Morally correct proof idea 0: Define dimension of a derived category and show faithful functors do not decrease it. Idk anything about those.
Morally correct proof idea 1: we expect the induced map $Hom^{dim(X)}(p,p) \to Hom_Y^{dim(X)}(\Phi(p),\Phi(p))$ to be noninjective for a generic point $p$ (i.e I mean skyscrapers above).
Warnings:
- For idea 1, we need to use the indice $dim(X)$ and not less; for example for a surface to a curve we could sum three random maps so that the derivative doesn't vanish in all at the same time.
- If $X$ is a curve and $Y$ a point, $K$ is $\mathcal{O}_{p \times Y}$, then the map will be an isomorphism on $Hom^{1}(p,p)$ (but not on $Hom^{1}(p',p')$)

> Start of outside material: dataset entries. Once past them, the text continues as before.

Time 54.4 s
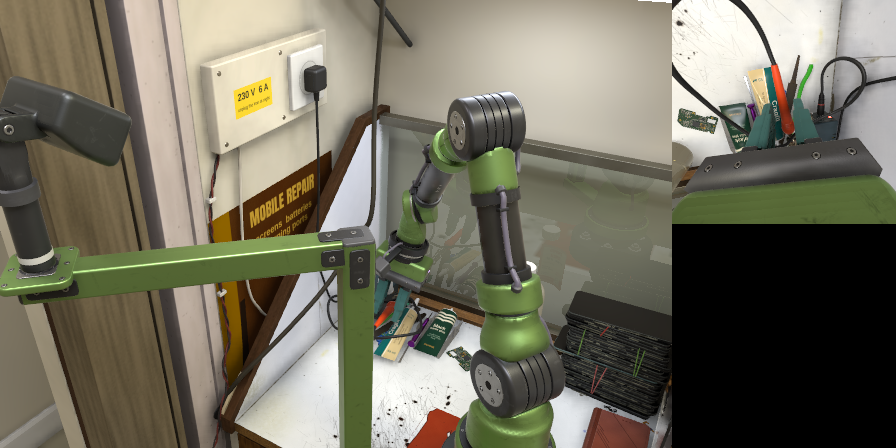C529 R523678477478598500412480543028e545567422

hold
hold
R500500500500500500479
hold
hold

- As an amusing fact; maps coming from geometric closed embeddings don't always give faithful functors, though if the domain is a curve it is true.

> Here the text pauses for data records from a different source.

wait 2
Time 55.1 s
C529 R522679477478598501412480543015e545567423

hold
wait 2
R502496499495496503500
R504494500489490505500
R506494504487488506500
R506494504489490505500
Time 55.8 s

For the case of curve, we can indeed easily prove this strategy works via writing $K$ as a sum of bundles and torsions, and choosing $p'$ not in the torsions.
Already for the case of $X$ a surface and $Y$ a curve I'm having trouble. Before I write some junk, the real problem is higher ext's have more and more annoying descriptions.

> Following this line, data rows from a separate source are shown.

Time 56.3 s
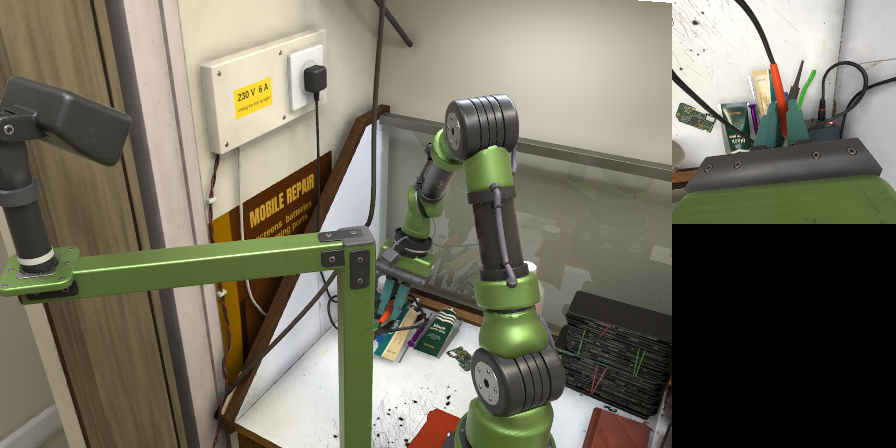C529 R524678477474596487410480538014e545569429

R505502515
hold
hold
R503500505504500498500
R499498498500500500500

Denote by $\pi_l,\pi_r$ the projections $X \times Y \to X,Y$, thus we factor our map as
$$ Hom_X^{dim(X)}(p,p) \to^{\alpha^*} Hom^{dim(X)}_{X \times Y}(K \otimes \pi_l^*(p), K \otimes \pi_l^*(p)) \to^{\alpha_*} Hom^{dim(X)}_{Y}(\pi_* K \otimes \pi_l^*(p), \pi_* K \otimes \pi_l^*(p)) $$
- The genericity of $p$ can appear in the objects above being the same, but the morphism ${\alpha^*}$ being different. This is what happens on a curve to a point.
- An immoral proof that only works for projective (while the claim should be true affinely as well) would be to somehow count the "size" of Homs which should be larger on the surface side. But pushforward can blowup the size; just the pushforward to a point records the cohomologies which grow as a polynomial degree in the dimension.
Now for my junk attempt, we write the kernel $K$ wlog as a complex of line bundles so that each map between $L_i,L_j$ vanishes along a hypersurface $H \subset X \times Y$, then we probably want $p$ to be s.t $p \times Y$ is generic; it doesn't intersect any $H \cap H'$ nor tangent to any $H$.